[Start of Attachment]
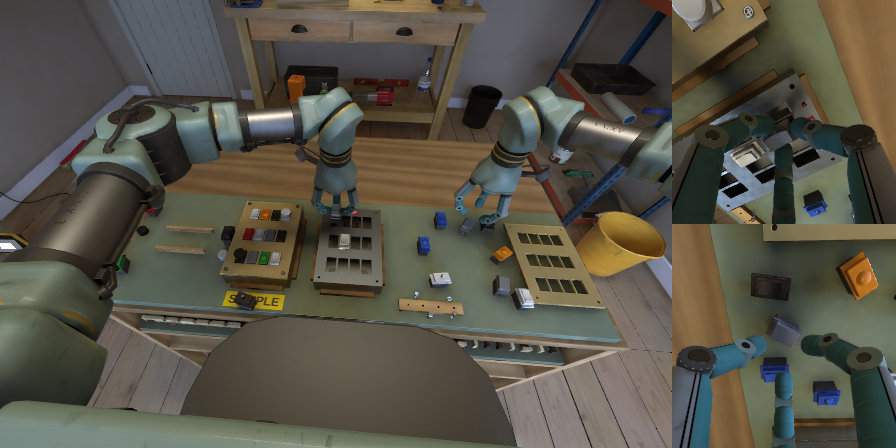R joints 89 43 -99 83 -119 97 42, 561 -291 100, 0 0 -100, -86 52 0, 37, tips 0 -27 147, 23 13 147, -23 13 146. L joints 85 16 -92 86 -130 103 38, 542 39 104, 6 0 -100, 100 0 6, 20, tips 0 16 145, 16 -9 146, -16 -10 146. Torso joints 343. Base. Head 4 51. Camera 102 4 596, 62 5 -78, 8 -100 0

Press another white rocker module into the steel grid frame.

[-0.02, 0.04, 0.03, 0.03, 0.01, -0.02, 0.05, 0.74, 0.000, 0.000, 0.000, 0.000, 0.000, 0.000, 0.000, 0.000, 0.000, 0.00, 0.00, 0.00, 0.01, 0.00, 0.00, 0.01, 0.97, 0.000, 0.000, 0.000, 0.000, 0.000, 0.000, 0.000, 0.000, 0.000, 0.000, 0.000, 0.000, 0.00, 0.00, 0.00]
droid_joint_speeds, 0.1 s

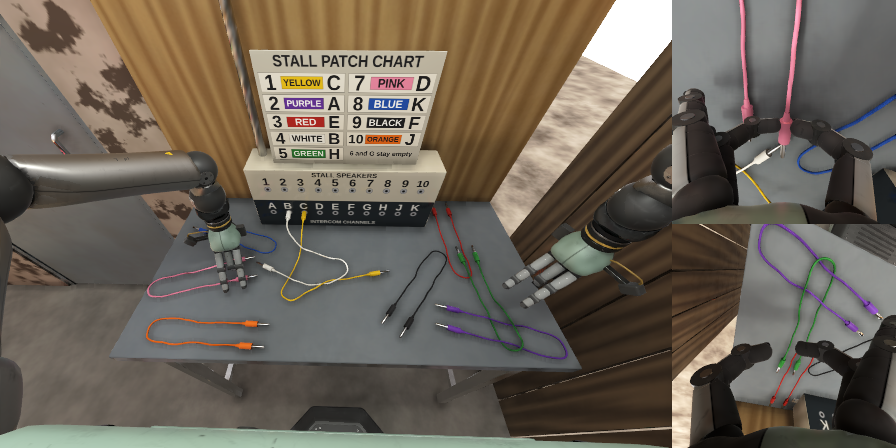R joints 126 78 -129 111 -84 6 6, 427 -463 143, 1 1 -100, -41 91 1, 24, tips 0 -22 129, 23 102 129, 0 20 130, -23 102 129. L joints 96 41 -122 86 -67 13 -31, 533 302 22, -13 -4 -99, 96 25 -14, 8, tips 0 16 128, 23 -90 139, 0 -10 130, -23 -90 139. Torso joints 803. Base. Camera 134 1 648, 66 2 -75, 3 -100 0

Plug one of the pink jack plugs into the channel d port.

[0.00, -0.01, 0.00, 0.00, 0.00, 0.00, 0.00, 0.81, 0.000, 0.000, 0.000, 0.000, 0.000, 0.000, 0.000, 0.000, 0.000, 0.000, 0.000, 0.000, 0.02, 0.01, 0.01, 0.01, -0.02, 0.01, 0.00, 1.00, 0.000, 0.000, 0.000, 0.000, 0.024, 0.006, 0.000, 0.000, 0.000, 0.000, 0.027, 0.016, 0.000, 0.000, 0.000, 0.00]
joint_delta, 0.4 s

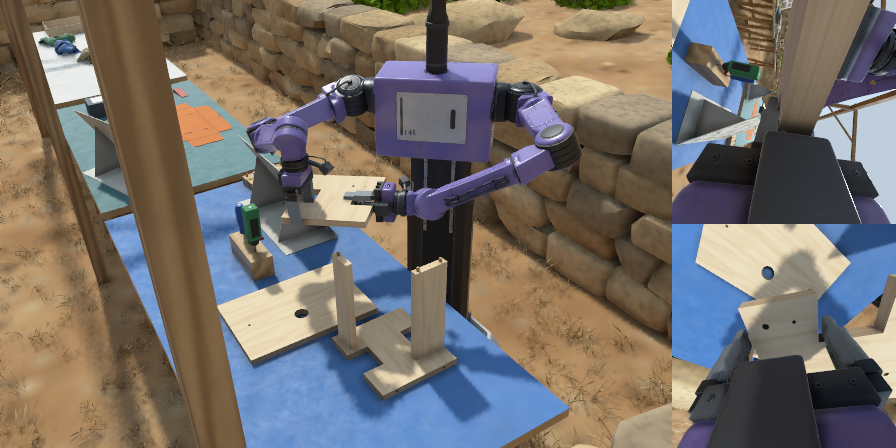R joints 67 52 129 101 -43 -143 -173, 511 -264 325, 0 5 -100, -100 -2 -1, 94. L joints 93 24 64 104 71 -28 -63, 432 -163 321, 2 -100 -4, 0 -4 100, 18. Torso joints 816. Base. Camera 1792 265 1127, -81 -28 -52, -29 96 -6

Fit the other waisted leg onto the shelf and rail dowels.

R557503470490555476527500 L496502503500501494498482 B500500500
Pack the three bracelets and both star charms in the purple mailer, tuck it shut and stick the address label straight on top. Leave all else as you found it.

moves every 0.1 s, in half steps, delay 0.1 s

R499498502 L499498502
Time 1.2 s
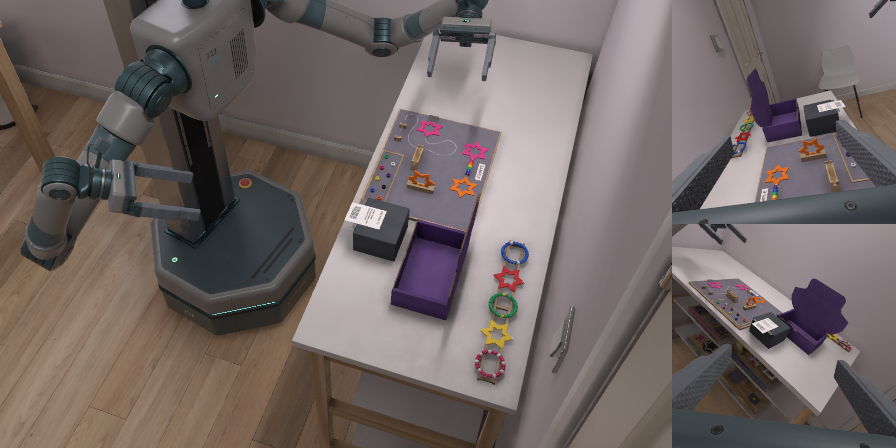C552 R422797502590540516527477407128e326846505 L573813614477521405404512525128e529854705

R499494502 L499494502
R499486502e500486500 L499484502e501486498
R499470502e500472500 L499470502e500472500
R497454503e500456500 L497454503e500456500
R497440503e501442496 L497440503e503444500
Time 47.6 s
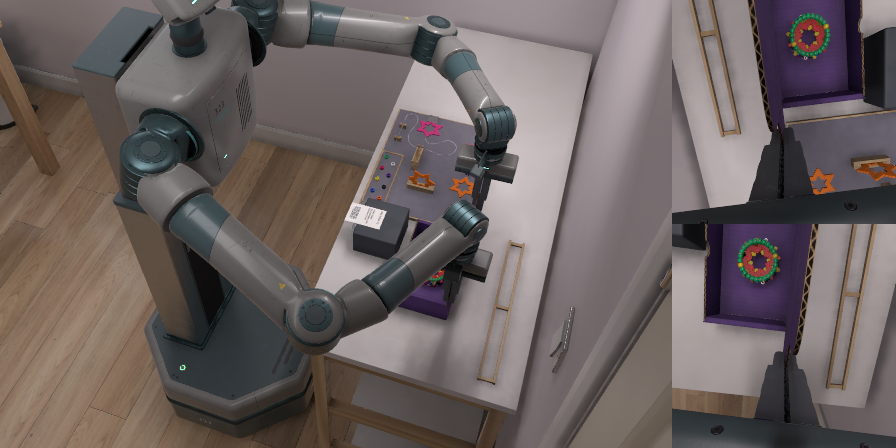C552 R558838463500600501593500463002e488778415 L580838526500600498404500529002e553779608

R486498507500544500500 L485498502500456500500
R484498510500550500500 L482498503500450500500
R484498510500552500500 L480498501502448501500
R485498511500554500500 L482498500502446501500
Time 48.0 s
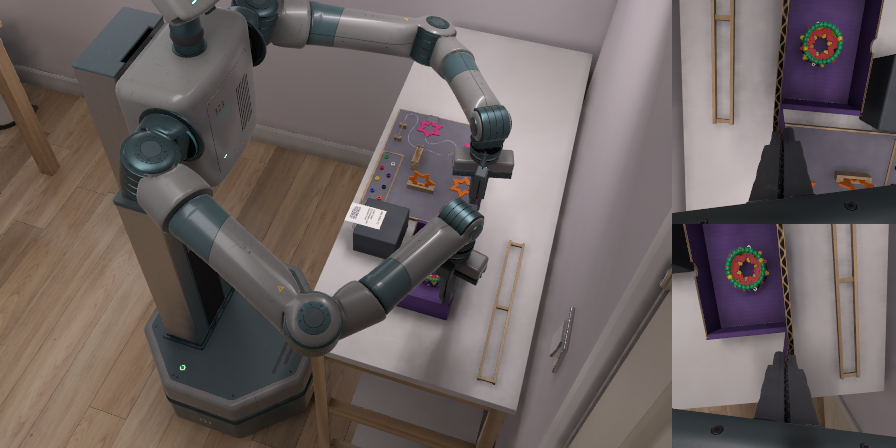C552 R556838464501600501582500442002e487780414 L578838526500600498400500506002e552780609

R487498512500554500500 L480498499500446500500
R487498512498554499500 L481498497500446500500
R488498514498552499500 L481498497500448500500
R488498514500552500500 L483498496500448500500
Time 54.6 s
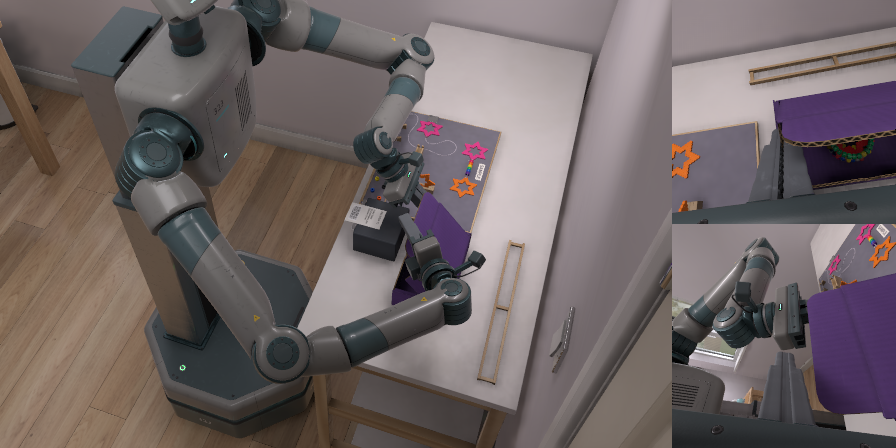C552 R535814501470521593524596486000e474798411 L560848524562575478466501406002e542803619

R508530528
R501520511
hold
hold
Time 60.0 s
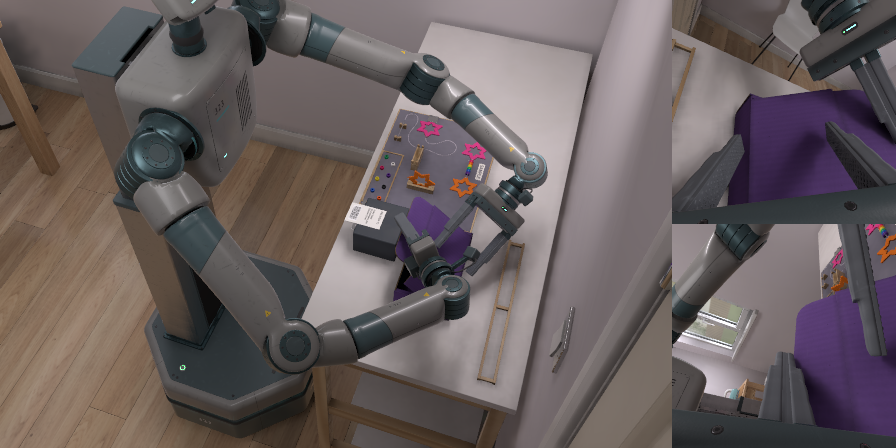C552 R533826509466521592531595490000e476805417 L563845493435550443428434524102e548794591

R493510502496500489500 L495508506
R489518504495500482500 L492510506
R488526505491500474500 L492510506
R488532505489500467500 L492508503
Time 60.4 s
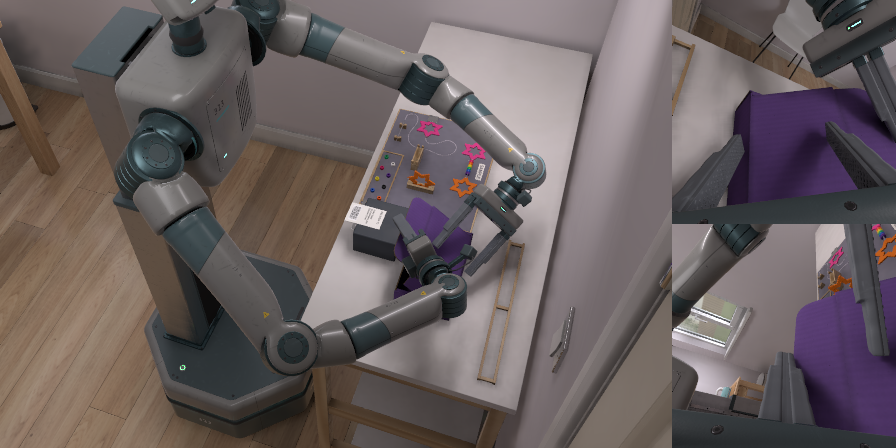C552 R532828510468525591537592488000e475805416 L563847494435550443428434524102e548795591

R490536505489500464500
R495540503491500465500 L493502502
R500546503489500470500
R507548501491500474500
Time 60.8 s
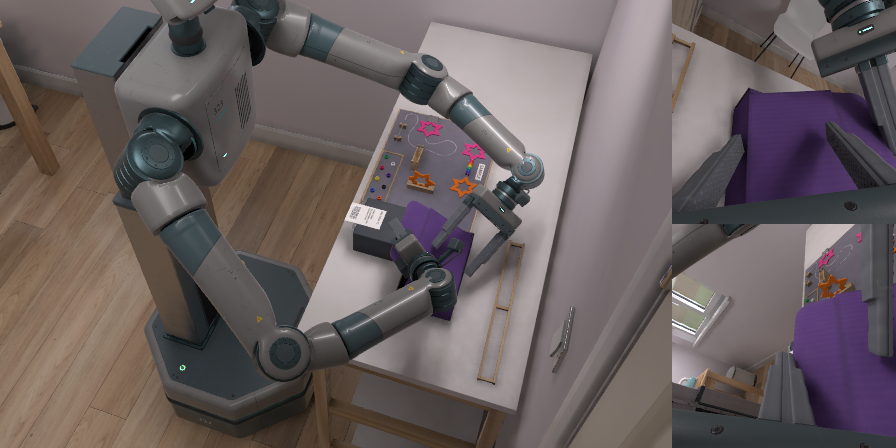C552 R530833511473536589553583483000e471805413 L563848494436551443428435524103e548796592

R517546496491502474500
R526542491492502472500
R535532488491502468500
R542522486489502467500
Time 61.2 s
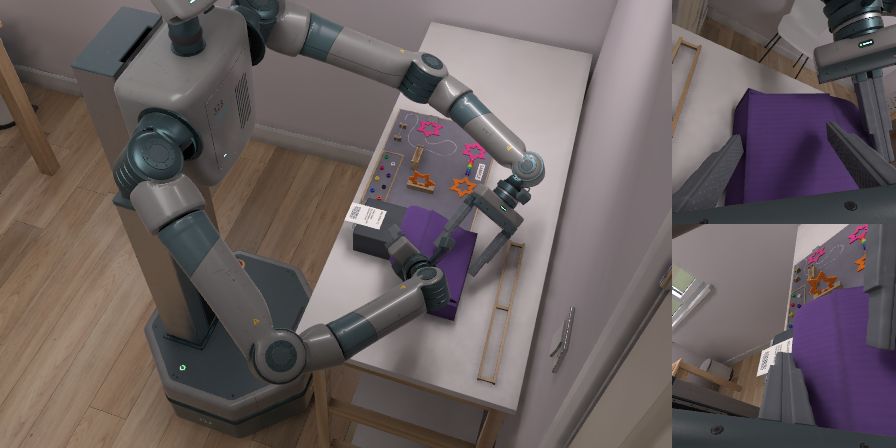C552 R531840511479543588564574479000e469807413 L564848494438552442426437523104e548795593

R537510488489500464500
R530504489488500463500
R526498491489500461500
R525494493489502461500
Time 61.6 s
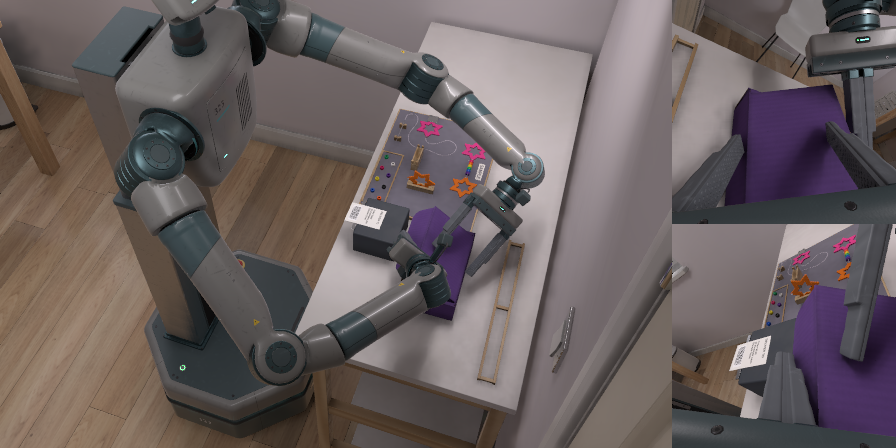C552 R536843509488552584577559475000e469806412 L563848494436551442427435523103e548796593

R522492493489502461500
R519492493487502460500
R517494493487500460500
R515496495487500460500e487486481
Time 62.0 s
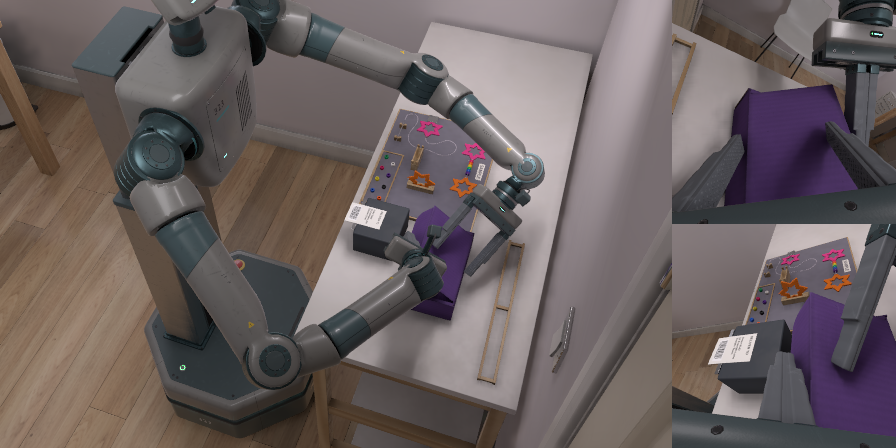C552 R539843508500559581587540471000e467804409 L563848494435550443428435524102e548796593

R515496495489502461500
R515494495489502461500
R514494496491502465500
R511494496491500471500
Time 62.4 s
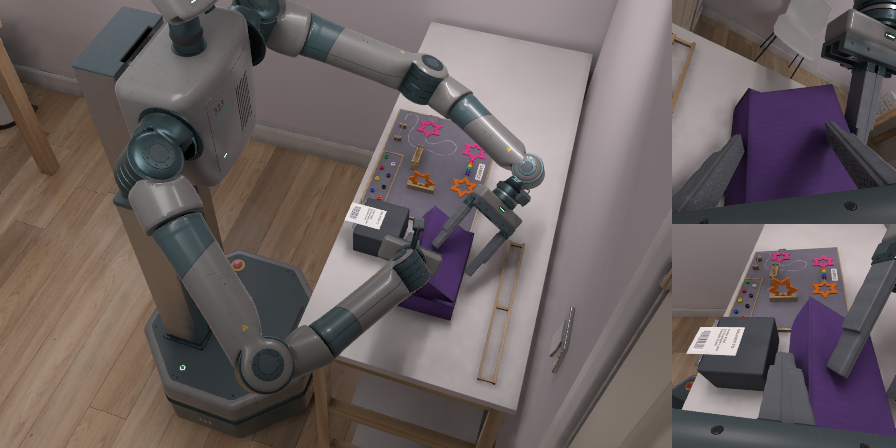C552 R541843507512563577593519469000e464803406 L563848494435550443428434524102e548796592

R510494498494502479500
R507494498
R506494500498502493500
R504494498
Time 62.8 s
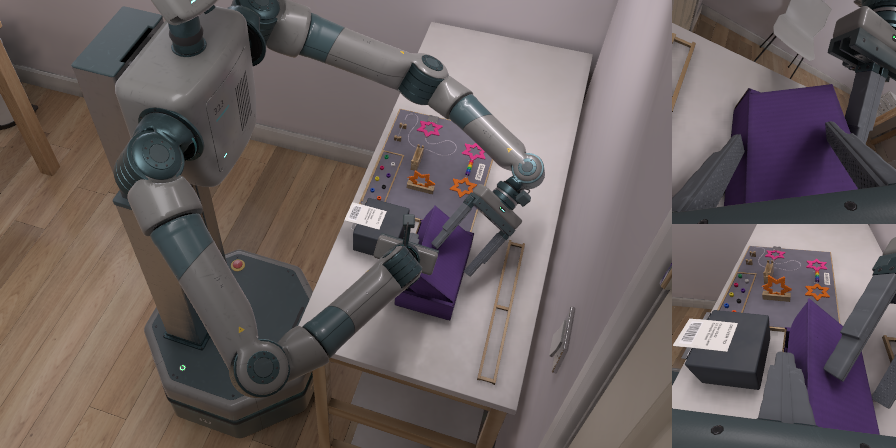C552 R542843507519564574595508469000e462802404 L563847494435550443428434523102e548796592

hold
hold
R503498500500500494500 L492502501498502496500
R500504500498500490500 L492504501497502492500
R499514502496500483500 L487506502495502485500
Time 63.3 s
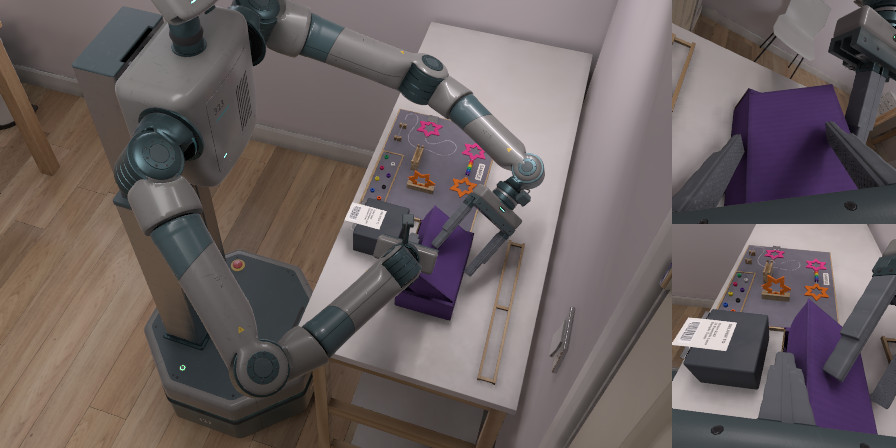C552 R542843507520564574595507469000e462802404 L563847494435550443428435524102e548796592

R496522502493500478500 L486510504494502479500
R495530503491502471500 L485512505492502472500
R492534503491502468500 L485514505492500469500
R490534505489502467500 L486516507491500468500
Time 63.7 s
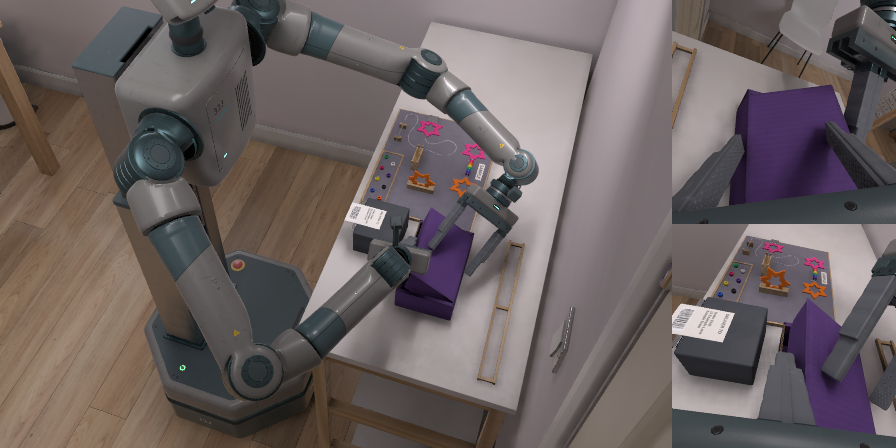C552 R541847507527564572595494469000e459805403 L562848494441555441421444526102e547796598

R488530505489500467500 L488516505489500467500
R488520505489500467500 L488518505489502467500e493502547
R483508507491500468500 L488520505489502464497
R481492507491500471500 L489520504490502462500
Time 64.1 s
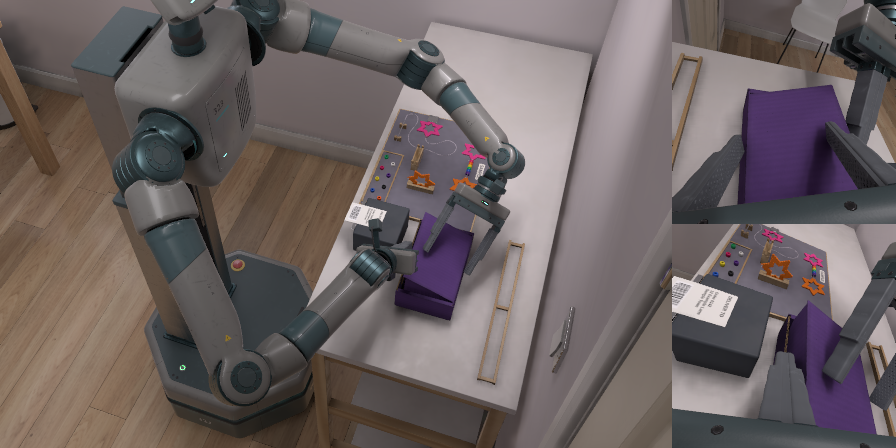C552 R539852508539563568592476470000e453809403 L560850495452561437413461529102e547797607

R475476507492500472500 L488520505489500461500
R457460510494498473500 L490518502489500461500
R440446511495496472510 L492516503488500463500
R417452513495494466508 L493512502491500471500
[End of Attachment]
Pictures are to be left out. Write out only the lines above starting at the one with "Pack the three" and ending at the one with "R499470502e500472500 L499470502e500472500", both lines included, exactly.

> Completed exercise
Pack the three bracelets and both star charms in the purple mailer, tuck it shut and stick the address label straight on top. Leave all else as you found it.

moves every 0.1 s, in half steps, delay 0.1 s

R499498502 L499498502
Time 1.2 s
C552 R422797502590540516527477407128e326846505 L573813614477521405404512525128e529854705

R499494502 L499494502
R499486502e500486500 L499484502e501486498
R499470502e500472500 L499470502e500472500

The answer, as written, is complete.